Can Lung Exercisers change my Lung Capacity?
Dear Kelly,
My husband just got home from the hospital. He has COPD, but went in for a knee replacement. He has a big bag full of plastic Respiratory Stuff…. an Incentive Spirometer, a PEP therapy device, a vibratory PEP device, and some inspiratory muscle training device. Does he need to do all of these? And, will it improve his lung function, or his spirometry numbers? Also, he doesn’t remember how to do them all- help!
Dear Anne,
Wow, hospitals are usually quite boring places, but it sounds like they kept your husband very busy with all of this! First, let me tell you what each of these is for.
The Incentive Spirometer is used to help open the lungs after surgery. Since the diaphragm is the main muscle of inspiration, it strengthens the diaphragm while encouraging deep breathing.
PEP therapy is used to open the lungs and keep the small airways from collapsing on exhalation.

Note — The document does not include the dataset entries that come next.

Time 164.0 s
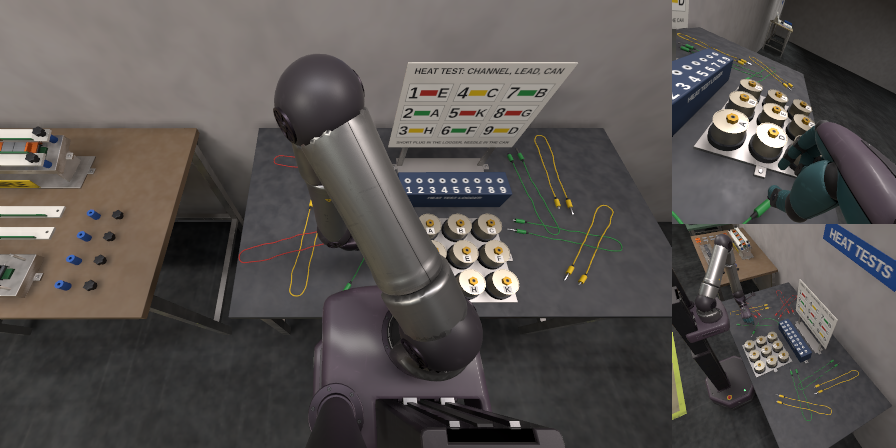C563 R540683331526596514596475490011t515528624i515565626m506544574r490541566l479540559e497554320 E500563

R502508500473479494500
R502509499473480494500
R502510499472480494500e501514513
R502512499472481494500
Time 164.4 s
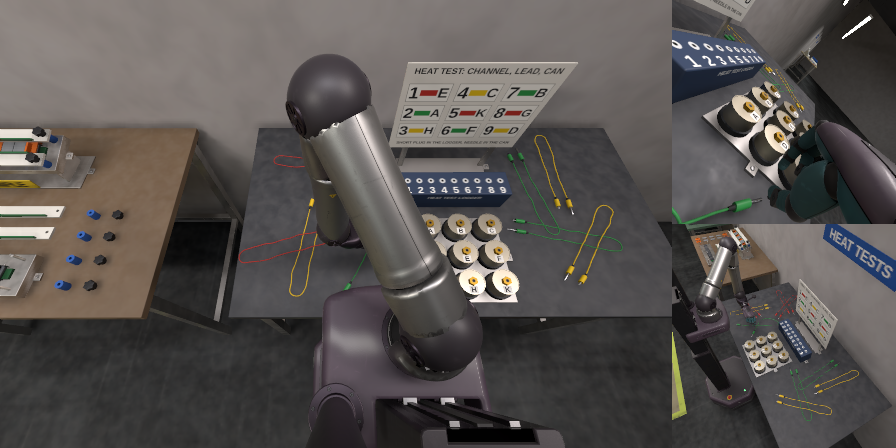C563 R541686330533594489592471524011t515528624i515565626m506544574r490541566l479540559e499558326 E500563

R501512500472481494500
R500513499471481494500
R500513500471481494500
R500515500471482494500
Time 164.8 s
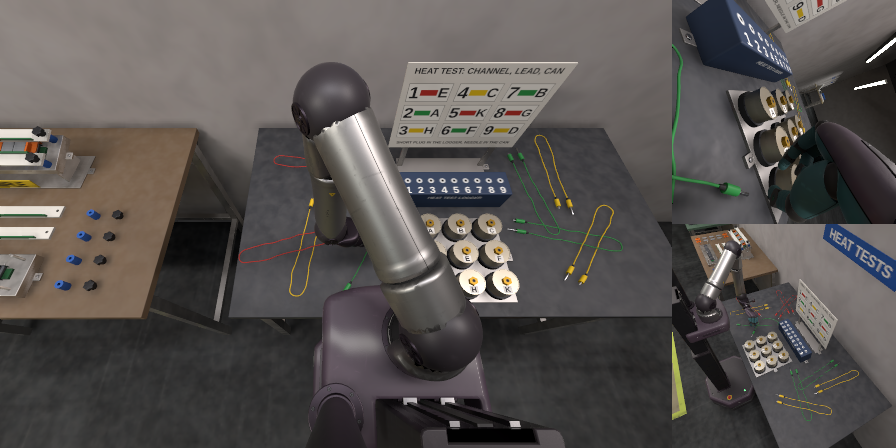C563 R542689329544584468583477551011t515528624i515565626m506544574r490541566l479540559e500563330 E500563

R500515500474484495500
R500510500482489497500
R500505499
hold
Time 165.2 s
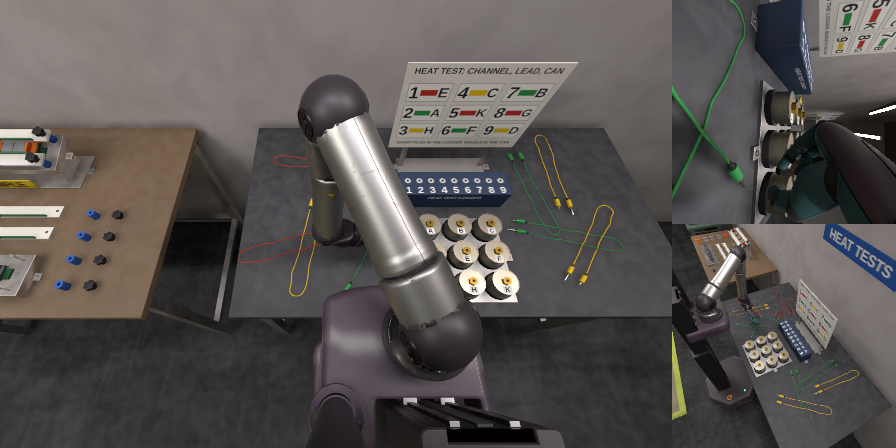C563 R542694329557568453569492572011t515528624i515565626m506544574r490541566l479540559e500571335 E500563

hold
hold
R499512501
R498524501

The patient exhales against a small bit of pressure, and the back-pressure help keep the airways open.
Vibratory PEP is PEP therapy with a ball or flap inside that vibrates, and those vibrations are transmitted through the chest to help loosen secretions.
An Inspiratory muscle trainer has the patient inhale against a resistance. This is thought to strengthen the diaphragm.
Now, a word of caution an all of these: COPD is a disease of the lungs being overinflated. That said, I would caution your husband from being too over-zealous about taking repeated or prolonged inhalations. On the exhalation side, with COPD , the air sacs are often very fragile. I suggest extreme caution when exhaling against a lot of pressure and creating back-pressure in the lung. His Respiratory Therapist should have suggested settings and levels for each of these. If your husband forgot, take the devices with you to your follow-up visit at your doctor’s and have him or her mark levels of volume, pressure, and resistance to use.
As a general rule, gentle inhalations and exhalations, low pressures, and comfortable volumes are the rule.
As for whether these will change his lung capacity, or give him better Pulmonary Function Testing numbers, well… I can’t say definitively no. Lungs are fragile, and once the damage is done, it is irreversible. However, I have seen patients complete Pulmonary Rehab, and start breathing correctly, maximizing the lung’s efficiency, and – their PFT numbers do indeed improve.
Encourage him to keep using these, but gently.